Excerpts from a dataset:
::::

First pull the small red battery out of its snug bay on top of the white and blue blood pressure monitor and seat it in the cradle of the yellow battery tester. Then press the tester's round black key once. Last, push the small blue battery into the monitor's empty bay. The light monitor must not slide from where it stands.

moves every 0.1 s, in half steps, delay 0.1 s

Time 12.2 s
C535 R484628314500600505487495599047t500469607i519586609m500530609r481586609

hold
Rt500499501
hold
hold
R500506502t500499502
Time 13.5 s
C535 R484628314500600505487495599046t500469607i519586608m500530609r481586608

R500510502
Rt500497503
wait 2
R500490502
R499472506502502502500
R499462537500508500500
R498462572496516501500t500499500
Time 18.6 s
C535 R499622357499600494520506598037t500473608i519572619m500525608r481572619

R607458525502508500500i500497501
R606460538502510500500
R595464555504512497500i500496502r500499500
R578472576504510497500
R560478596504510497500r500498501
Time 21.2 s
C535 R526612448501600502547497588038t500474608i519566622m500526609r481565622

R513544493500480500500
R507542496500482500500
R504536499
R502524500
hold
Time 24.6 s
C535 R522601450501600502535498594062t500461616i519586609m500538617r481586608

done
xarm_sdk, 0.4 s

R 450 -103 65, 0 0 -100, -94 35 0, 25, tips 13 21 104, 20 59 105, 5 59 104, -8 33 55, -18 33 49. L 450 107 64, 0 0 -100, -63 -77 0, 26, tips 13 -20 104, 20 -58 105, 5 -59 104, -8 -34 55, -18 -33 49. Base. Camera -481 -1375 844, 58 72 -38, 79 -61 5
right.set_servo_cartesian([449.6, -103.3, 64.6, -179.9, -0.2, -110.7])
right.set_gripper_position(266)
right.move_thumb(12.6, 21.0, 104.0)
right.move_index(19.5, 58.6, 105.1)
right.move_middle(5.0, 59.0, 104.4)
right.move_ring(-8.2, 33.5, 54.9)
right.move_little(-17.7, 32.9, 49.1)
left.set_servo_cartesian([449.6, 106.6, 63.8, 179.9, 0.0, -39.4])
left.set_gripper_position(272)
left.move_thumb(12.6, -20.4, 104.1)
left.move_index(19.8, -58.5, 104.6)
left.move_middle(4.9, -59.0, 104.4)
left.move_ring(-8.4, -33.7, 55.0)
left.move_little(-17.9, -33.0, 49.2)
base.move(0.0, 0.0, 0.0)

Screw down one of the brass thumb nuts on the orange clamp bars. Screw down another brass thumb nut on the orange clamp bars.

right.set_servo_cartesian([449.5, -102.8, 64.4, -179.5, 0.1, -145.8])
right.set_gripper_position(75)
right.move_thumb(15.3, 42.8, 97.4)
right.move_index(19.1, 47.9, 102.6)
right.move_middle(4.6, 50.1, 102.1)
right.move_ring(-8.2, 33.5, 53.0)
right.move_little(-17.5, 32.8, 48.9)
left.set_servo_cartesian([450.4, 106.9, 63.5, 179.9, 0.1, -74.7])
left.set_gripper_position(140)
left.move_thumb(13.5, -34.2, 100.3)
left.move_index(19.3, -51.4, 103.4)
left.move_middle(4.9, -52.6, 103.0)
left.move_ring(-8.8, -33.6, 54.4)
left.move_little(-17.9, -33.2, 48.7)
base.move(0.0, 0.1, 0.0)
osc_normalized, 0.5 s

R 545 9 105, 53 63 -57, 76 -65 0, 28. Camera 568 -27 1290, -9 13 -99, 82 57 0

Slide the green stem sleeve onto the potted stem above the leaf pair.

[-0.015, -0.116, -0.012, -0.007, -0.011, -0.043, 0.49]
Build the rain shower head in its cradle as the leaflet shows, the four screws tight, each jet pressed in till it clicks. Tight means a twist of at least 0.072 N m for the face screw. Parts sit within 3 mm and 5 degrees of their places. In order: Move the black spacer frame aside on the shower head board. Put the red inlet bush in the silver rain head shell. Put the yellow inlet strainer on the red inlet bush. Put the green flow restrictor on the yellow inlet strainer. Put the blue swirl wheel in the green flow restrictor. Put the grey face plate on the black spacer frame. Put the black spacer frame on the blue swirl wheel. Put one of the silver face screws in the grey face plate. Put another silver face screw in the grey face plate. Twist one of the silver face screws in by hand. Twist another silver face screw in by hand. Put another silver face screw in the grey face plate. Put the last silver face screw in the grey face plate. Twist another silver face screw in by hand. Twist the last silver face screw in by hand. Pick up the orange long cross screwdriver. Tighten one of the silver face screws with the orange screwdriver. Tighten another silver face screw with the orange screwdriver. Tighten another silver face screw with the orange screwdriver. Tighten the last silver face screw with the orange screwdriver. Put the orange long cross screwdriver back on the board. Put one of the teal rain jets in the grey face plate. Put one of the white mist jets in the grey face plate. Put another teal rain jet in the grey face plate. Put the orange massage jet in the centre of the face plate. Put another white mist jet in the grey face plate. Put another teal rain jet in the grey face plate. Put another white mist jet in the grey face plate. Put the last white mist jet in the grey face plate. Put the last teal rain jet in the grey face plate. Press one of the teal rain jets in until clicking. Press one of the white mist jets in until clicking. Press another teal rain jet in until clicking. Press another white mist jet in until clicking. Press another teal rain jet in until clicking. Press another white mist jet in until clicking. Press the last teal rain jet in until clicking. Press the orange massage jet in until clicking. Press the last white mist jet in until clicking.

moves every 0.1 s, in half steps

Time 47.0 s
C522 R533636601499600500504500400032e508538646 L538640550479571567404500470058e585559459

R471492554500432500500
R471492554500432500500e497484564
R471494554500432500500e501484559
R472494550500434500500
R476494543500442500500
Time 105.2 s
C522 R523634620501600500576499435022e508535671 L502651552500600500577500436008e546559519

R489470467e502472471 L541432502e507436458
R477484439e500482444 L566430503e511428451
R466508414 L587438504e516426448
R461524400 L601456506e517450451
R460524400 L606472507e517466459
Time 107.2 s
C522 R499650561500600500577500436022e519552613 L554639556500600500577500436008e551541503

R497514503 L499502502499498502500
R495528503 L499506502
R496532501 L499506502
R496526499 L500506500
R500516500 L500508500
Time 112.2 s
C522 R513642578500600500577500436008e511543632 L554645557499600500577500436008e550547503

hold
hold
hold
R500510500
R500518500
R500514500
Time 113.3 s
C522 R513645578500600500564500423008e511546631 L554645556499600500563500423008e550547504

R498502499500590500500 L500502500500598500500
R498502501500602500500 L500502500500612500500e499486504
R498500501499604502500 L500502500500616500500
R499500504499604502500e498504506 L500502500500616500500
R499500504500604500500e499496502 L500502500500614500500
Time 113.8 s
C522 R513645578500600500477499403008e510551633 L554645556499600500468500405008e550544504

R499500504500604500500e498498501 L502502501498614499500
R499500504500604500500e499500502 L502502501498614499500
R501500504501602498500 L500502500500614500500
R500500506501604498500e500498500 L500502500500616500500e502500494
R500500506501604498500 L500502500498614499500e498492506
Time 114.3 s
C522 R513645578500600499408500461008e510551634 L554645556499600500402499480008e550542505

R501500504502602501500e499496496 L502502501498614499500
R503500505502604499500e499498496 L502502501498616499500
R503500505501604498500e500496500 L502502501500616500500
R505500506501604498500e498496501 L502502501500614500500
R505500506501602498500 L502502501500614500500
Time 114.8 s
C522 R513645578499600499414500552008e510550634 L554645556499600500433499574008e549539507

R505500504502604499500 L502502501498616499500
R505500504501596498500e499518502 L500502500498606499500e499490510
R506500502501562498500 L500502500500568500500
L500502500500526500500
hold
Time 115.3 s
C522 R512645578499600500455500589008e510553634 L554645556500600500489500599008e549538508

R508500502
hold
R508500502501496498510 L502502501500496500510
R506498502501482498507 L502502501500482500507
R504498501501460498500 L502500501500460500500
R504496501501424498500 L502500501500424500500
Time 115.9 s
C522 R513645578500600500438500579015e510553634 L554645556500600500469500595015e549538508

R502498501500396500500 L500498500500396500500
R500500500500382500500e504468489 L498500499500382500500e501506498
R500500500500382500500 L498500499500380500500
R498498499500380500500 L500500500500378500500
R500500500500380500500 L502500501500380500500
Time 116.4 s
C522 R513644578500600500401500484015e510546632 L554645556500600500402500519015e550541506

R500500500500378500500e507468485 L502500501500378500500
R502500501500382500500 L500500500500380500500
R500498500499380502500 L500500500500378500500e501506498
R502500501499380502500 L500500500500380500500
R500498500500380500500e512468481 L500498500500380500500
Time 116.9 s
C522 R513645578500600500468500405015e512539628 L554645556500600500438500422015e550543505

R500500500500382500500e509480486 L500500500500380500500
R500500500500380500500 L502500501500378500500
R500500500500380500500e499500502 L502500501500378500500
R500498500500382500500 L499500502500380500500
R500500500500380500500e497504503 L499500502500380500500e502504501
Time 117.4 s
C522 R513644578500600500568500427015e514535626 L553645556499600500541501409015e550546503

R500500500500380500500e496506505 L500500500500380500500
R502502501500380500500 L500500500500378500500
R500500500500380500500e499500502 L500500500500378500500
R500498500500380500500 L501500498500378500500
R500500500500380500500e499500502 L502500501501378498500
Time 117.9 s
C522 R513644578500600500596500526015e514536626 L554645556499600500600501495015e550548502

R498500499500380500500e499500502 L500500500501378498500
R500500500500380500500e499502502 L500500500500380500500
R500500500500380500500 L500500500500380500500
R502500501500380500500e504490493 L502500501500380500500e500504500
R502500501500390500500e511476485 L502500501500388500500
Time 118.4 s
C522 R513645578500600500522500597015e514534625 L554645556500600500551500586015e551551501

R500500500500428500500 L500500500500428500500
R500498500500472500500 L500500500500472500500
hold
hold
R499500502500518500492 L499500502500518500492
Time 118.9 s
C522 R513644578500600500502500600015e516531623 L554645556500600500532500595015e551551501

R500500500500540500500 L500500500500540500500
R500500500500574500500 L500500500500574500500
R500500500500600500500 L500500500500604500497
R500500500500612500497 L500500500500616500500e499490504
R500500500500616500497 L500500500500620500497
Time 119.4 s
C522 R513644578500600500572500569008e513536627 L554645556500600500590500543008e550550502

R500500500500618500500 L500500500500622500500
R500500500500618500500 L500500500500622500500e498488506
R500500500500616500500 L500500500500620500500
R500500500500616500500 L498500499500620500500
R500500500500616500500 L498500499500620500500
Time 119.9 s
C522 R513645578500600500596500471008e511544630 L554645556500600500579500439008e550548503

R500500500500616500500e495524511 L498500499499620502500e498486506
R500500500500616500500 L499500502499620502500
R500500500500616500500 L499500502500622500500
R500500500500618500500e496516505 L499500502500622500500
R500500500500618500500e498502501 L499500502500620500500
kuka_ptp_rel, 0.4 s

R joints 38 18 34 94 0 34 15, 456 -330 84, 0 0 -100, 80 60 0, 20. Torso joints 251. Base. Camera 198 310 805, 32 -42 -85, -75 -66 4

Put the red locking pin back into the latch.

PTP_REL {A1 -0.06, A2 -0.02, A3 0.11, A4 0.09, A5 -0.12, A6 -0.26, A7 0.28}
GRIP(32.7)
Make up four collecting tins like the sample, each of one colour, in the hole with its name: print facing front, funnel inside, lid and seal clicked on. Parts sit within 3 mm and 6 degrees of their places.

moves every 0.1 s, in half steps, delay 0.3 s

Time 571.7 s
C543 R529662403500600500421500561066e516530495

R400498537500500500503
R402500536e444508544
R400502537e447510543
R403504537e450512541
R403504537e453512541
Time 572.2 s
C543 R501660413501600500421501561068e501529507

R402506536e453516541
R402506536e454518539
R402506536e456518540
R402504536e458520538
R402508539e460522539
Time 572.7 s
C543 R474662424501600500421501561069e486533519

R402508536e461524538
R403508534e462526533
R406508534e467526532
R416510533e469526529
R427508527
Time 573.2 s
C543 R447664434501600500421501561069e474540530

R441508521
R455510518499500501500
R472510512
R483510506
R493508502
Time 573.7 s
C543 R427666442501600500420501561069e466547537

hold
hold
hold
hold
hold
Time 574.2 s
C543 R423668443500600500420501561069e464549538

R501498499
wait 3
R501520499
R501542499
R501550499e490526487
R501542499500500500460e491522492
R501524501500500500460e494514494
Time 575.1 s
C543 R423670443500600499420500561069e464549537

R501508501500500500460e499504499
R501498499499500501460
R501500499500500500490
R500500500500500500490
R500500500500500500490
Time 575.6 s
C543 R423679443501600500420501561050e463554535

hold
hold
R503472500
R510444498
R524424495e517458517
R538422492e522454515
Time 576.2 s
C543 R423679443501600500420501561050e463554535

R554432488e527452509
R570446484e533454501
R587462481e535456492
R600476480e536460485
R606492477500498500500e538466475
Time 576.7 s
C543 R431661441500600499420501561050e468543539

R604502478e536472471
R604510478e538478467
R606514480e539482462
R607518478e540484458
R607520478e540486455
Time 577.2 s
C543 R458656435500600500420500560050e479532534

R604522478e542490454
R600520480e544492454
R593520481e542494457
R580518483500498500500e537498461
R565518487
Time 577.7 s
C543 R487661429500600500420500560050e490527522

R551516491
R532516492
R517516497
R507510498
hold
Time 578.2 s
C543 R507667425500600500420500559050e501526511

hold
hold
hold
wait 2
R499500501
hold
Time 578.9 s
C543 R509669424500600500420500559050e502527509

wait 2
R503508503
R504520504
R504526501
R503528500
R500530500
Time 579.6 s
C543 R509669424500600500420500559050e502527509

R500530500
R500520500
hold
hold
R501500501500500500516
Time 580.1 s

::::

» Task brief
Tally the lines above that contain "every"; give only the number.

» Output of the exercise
3